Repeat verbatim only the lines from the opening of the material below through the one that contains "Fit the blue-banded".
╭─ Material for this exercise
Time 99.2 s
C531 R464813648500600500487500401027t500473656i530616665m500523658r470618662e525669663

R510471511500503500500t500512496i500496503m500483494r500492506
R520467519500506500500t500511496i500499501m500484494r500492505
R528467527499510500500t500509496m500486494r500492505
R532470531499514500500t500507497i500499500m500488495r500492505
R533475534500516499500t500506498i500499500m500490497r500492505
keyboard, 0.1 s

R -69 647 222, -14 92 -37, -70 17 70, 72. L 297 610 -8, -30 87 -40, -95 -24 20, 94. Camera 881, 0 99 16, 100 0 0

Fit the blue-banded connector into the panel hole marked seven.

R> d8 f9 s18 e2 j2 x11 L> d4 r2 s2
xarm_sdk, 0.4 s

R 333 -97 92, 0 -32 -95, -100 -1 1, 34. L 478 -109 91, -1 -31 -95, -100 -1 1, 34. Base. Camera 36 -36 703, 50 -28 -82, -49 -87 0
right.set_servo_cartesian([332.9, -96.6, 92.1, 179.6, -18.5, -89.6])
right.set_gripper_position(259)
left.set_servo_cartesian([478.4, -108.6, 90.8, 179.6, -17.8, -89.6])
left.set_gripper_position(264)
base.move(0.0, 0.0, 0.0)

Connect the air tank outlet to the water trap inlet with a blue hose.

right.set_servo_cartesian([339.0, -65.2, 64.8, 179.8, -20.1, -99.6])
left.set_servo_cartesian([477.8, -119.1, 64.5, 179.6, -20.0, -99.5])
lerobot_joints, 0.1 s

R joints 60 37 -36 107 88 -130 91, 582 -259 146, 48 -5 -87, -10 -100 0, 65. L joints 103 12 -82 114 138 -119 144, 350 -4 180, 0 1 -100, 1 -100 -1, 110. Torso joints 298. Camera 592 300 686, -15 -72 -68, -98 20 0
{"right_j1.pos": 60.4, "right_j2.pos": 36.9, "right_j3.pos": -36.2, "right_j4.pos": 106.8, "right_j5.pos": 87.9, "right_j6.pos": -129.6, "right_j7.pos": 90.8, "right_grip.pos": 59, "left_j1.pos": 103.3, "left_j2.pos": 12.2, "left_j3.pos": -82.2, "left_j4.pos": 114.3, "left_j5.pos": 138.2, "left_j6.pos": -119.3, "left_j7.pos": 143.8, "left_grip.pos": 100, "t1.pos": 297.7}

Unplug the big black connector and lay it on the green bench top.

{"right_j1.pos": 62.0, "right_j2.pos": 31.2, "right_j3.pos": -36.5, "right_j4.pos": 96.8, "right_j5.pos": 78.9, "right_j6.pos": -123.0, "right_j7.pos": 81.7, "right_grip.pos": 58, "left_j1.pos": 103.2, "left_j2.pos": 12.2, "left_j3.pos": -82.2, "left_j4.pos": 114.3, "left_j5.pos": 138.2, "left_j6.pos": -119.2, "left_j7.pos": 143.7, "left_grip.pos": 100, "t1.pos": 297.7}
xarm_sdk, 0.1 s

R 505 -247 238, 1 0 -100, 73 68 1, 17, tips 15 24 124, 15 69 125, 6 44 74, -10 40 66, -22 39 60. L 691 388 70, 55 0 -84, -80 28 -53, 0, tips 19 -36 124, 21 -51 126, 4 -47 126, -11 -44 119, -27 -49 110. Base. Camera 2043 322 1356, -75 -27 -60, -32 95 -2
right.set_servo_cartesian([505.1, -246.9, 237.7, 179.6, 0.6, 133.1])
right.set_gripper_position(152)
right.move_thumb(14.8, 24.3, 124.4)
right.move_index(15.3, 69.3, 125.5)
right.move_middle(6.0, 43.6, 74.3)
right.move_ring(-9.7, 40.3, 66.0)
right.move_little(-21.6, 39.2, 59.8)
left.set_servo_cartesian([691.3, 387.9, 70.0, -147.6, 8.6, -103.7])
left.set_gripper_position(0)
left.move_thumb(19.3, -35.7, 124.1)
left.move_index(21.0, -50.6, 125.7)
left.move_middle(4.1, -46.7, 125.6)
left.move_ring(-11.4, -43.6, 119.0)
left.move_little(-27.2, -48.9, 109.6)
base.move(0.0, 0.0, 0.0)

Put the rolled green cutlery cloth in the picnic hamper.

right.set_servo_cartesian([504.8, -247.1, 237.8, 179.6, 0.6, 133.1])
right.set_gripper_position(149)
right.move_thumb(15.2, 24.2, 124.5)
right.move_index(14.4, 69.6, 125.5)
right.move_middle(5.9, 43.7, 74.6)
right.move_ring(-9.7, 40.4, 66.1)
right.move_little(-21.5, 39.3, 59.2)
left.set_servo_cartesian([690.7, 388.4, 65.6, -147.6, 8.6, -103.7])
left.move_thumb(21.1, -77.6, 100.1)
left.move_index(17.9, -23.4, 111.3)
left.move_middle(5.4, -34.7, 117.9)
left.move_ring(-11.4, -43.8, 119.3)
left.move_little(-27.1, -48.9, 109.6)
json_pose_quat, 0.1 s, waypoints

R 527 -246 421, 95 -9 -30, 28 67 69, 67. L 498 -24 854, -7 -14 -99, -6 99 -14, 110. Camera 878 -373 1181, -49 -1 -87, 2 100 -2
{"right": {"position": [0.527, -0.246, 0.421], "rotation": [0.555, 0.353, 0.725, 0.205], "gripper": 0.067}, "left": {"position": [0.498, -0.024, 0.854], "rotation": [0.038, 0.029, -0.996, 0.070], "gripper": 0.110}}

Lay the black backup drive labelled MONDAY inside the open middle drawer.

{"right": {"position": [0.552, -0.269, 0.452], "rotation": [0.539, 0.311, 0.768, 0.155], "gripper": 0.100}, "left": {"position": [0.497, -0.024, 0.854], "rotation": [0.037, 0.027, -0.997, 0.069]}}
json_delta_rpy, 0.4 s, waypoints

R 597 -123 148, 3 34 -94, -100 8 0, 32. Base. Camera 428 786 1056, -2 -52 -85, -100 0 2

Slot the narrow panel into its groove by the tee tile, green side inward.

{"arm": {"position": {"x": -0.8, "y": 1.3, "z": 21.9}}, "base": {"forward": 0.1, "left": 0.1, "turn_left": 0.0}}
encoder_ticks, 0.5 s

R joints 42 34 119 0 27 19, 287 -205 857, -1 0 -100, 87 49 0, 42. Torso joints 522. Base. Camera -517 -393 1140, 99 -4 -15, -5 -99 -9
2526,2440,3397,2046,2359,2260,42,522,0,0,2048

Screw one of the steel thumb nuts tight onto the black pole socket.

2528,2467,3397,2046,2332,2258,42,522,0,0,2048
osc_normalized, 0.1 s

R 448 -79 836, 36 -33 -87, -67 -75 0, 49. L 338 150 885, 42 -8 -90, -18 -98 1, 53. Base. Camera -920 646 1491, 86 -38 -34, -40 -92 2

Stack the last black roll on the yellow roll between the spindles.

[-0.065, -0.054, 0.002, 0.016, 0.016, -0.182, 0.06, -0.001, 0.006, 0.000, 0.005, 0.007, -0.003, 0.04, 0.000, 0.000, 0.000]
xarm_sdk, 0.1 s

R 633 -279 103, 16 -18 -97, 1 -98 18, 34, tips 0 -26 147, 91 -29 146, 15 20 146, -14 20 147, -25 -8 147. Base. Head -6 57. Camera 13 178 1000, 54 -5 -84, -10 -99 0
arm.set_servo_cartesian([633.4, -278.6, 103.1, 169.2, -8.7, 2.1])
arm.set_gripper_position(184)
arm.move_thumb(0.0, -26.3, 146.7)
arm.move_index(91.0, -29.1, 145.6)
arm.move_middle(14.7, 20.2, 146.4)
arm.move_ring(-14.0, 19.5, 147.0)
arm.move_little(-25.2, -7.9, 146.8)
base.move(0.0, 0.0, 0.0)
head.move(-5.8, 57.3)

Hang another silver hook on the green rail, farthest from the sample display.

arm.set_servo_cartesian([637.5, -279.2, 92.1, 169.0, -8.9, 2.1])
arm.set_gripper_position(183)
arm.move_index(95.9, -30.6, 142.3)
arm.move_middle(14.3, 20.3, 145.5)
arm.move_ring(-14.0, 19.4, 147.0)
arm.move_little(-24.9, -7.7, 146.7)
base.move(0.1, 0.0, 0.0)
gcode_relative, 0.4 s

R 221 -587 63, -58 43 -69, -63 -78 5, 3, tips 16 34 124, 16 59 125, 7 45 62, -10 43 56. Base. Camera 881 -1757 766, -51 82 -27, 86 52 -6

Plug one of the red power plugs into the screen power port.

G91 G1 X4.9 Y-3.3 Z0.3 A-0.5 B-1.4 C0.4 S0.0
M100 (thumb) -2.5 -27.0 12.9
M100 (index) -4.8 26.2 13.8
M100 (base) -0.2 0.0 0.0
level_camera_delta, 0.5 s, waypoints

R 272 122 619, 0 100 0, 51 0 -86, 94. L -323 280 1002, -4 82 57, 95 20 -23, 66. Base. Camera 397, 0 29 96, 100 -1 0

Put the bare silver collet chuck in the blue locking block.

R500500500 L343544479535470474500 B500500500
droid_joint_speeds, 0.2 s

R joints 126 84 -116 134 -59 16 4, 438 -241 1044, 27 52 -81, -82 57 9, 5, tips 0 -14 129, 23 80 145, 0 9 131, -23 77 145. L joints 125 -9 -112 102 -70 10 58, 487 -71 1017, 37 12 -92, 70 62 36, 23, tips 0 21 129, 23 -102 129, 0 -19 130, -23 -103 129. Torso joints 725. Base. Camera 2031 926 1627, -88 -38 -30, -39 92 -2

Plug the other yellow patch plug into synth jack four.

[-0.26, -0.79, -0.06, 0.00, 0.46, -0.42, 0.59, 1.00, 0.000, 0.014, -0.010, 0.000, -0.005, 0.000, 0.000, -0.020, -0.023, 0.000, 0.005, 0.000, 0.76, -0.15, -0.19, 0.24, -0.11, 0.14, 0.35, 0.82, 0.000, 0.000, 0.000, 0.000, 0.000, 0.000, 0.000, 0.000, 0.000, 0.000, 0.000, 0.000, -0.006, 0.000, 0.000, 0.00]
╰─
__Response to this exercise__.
Time 99.2 s
C531 R464813648500600500487500401027t500473656i530616665m500523658r470618662e525669663

R510471511500503500500t500512496i500496503m500483494r500492506
R520467519500506500500t500511496i500499501m500484494r500492505
R528467527499510500500t500509496m500486494r500492505
R532470531499514500500t500507497i500499500m500488495r500492505
R533475534500516499500t500506498i500499500m500490497r500492505
keyboard, 0.1 s

R -69 647 222, -14 92 -37, -70 17 70, 72. L 297 610 -8, -30 87 -40, -95 -24 20, 94. Camera 881, 0 99 16, 100 0 0

Fit the blue-banded connector into the panel hole marked seven.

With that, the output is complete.